Matthew Davidson 2023-09-01T10:54:52.567519Z

If it's as simple as the gist, we don't have to worry about maintenance impact or prioritization. Only real question is whether it will break legitimate stuff. Of course, we'll need a flag to disable it. (I already know I may want to turn it off so I can MITM myself when debugging with Wireshark)

Matthew Davidson 2023-09-01T10:55:47.902789Z

Maybe create a GH issue? It's not a priority at the moment, but we don't want to forget

dergutemoritz 2023-09-01T10:55:53.988559Z

Yup, it is a breaking change for sure

dergutemoritz 2023-09-01T10:56:10.208279Z

Aye, will file one

Matthew Davidson 2023-09-01T10:56:54.758869Z

Question is, how much breaking?

dergutemoritz 2023-09-01T10:57:31.190439Z

Assuming that people have usually set up their TLS certificates properly, I would think not too much

Stefan 2023-09-01T10:57:36.721669Z

Thanks @dergutemoritz I really appreciate that!

dergutemoritz 2023-09-01T10:57:40.673169Z

YW!

Matthew Davidson 2023-09-01T10:58:27.781819Z

My suspicion is there'll be some internal use with out-of-date certs with old names, and deploying this change will break that

dergutemoritz 2023-09-01T10:58:39.277019Z

Yep, agreed

dergutemoritz 2023-09-01T10:58:56.466269Z

(gotta run, brb)

dergutemoritz 2023-09-01T14:34:43.757569Z

OK finally got around to it: https://github.com/clj-commons/aleph/issues/688

Stefan 2023-09-01T14:48:08.892219Z

@dergutemoritz This should also work server-side then, right?
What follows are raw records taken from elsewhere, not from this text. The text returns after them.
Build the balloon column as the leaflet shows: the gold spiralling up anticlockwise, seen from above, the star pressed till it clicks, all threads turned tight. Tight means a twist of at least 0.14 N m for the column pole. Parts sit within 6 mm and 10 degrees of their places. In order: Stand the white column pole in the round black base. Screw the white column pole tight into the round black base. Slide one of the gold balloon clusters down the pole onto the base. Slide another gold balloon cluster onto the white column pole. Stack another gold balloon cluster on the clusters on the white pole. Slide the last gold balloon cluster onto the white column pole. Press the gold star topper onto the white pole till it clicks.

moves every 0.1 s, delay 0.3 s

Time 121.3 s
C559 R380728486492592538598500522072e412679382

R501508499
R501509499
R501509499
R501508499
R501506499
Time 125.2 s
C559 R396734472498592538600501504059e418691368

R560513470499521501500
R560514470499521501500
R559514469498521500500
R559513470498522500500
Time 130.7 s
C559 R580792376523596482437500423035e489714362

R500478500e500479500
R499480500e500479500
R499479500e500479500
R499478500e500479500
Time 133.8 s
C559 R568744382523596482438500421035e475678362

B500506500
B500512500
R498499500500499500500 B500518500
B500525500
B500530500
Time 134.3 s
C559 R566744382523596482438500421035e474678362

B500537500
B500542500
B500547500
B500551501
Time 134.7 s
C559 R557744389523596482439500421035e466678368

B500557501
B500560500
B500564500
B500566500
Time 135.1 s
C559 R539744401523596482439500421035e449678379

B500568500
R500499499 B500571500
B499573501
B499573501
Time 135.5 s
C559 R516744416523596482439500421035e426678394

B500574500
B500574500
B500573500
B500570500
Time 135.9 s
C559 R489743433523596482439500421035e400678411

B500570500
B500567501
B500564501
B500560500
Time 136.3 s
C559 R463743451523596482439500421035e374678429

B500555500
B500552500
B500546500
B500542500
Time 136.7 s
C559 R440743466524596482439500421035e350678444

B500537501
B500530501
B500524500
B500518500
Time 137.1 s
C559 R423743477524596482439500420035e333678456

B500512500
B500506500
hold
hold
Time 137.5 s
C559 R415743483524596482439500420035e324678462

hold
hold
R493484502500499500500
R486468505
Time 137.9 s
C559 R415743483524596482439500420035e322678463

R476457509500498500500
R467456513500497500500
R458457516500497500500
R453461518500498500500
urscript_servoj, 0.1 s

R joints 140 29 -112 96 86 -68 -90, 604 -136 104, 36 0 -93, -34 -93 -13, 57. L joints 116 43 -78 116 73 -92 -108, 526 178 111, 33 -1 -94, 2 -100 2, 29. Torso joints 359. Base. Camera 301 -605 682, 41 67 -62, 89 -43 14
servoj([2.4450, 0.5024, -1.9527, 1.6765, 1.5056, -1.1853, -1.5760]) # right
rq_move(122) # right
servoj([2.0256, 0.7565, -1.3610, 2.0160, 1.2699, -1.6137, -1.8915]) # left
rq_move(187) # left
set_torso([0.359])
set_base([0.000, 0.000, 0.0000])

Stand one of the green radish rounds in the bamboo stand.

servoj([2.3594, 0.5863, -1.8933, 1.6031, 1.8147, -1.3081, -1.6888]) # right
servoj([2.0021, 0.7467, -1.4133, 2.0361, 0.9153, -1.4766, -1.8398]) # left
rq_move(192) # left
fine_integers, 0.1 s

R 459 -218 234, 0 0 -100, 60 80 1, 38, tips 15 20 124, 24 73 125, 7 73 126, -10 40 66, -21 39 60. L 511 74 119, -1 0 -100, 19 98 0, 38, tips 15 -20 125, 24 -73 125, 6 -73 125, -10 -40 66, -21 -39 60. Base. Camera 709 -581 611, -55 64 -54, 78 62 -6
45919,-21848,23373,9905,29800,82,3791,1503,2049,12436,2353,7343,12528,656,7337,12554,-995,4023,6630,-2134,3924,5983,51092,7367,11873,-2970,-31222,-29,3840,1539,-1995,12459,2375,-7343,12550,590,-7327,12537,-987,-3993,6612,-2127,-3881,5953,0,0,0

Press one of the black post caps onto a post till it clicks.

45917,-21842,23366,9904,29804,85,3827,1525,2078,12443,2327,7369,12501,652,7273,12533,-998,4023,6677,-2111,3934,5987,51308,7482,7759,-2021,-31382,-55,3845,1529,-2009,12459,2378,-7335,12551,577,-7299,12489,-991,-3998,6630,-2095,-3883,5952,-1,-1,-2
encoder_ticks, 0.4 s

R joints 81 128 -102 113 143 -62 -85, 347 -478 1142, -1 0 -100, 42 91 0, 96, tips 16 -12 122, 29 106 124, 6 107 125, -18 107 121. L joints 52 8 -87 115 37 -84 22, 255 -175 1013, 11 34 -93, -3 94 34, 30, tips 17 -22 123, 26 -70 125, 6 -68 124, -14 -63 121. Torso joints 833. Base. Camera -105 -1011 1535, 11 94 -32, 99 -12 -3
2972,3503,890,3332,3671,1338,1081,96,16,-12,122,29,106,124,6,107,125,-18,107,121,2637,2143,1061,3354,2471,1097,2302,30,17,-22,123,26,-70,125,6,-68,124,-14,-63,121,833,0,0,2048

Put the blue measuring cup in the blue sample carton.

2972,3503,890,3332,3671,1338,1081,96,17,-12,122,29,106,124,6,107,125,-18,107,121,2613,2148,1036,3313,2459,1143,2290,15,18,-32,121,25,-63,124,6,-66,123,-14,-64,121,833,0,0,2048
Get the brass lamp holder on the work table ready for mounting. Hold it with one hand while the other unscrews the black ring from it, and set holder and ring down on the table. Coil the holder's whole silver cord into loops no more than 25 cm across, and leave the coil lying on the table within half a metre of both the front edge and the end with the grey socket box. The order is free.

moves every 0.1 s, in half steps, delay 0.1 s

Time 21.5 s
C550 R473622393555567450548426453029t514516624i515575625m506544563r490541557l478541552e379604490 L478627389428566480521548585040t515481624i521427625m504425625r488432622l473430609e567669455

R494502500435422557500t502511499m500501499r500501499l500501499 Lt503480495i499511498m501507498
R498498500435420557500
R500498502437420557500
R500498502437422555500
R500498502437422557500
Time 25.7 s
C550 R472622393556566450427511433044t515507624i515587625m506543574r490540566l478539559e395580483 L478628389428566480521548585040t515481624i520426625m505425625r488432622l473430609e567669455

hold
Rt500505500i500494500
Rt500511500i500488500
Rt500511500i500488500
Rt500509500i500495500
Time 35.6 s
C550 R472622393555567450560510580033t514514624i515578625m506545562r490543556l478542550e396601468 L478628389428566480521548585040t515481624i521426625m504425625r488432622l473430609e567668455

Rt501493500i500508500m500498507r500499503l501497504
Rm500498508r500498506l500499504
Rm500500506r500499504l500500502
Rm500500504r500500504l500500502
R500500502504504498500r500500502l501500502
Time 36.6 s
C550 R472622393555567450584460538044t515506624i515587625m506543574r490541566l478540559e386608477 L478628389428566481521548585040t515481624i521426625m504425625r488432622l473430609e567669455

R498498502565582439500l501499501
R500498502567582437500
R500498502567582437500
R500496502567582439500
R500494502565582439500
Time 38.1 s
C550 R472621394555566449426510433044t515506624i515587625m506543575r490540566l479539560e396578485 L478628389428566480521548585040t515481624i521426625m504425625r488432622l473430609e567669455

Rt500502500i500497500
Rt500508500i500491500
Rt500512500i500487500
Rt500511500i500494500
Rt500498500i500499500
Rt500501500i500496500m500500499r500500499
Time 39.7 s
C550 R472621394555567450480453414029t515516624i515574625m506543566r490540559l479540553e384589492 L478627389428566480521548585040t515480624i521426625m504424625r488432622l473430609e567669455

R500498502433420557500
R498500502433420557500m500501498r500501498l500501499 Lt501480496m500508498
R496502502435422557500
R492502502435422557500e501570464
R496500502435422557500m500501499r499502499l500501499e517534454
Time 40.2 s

Like this:

(reset! server (http/start-server (handler env)
                                  {:port port
                                   :pipeline-transform
                                   (fn [^ChannelPipeline pipeline]
                                       (when-let [ssl-engine (-> pipeline ^SslHandler (.get SslHandler) .engine)]
                                                 (let [ssl-params (.getSSLParameters ssl-engine)]
                                                      (.setEndpointIdentificationAlgorithm ssl-params "HTTPS")
                                                      (.setSSLParameters ssl-engine ssl-params))))}))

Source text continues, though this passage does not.